Recall back to your childhood when you were dressed without any concerns of your input as to what you were wearing. Thinking about It, may seem too elementary but the role of color holds huge importance in the realm of fashion. The vibrancy or opaque tones instantaneously pull us in; sometimes more than the actual collectiveness of an outfit. Here, I’m going to layout the essential understanding of the color theory/color harmony and how you can use it to benefit you while also manipulating it.
The Color Wheel
In the world of visual arts, the color theory is a body of practical guidance to comprehending the concept of color mixing and along with visual effects of a specific color combination(s). Within this concept there are also definitions or what are also known as categories to be of colors based on the color wheel spliced into three categories: primary color, secondary color, and tertiary color. The primary circle based on the colors red, yellow and blue are the colors that cannot mixed or formed by any other combination of colors. Additionally, you have green, orange and purple as your secondary colors and hybrids of the primary and secondary colors as what we know as tertiary colors.

Color Harmony
Next, the concept of harmony surrounding colors is vital to understanding visual appeals. Harmony in relation to color among other other things, brings a feeling of collectiveness and overall allows one to better digest mentally and aesthetically what they see visually. When color harmonize it helps establish orderliness and dispels and notions of chaos or imbalance. Furthermore, from a psychological standpoint an overabundance or underwhelming amount of harmony can lead to over/under-stimulation; Moreover, moving further away from the idea of dynamic equilibrium.

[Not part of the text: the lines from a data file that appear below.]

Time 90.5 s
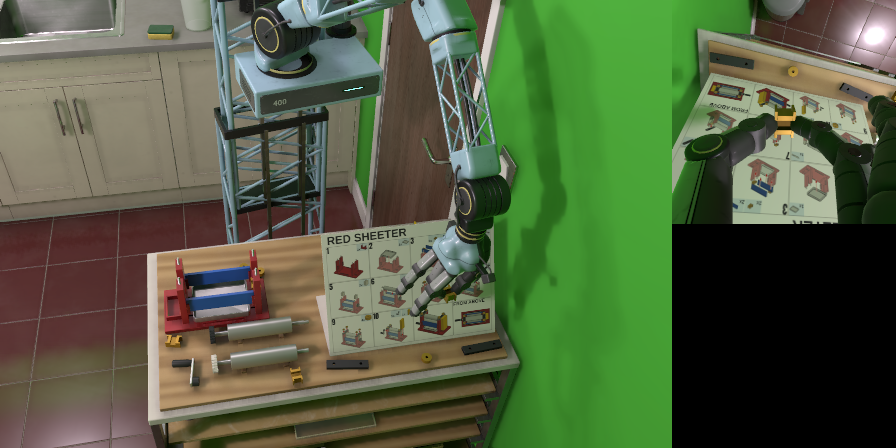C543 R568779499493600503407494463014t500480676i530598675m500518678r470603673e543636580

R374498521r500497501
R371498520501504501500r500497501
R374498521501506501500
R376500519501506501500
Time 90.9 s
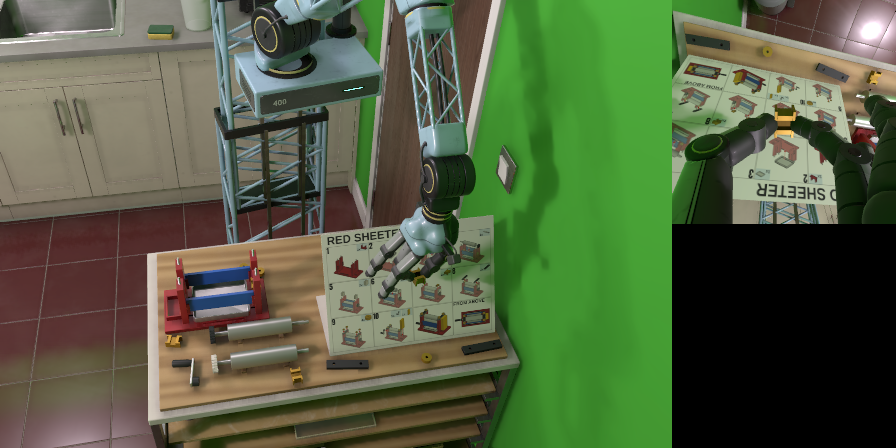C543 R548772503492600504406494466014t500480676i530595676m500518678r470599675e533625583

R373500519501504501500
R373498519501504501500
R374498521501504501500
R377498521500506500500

Withal, this ideal gives us color schemes. Color schemes can be analogous which are colors that are side by side along the color wheel, such as blue-green or blueish-purple. Comparatively, there are also complementary colors which are colors that are diagonal in retrospect to the color wheel; for example how well the colors yellow and blue go together or orange and green for that matter. As mentioned in my previous post, providing color schemes are essential tools in aiding the culmination of your own stylistic approach.
Color in Context
The world of fashion has moved from a hands on industry to one with more digital applications of designing and styling than ever before. Different fabrics and textures expand on the complexity of transferring some of those digital properties into tangible products. Think about a time when you purchased an item online and the stock photo didn’t match what came in the package. The content of colors digitally don’t always translate the best. Apart from that it can be even more of a challenge tailoring a look together when the colors are off. Below I’m going to through a time I ran into an issue of this nature.
Below is a photoshoot I took from my past birthday. Alike my previous post on high-low looks, I followed a similar method in piecing my outfit together. I narrowed in on the factor of me getting new shoes and centered the look aesthetically around this abstract yet simple color scheme. My first color scheme was rooted from the blue-green color of the shoes and find materials that would flow well with my shoes.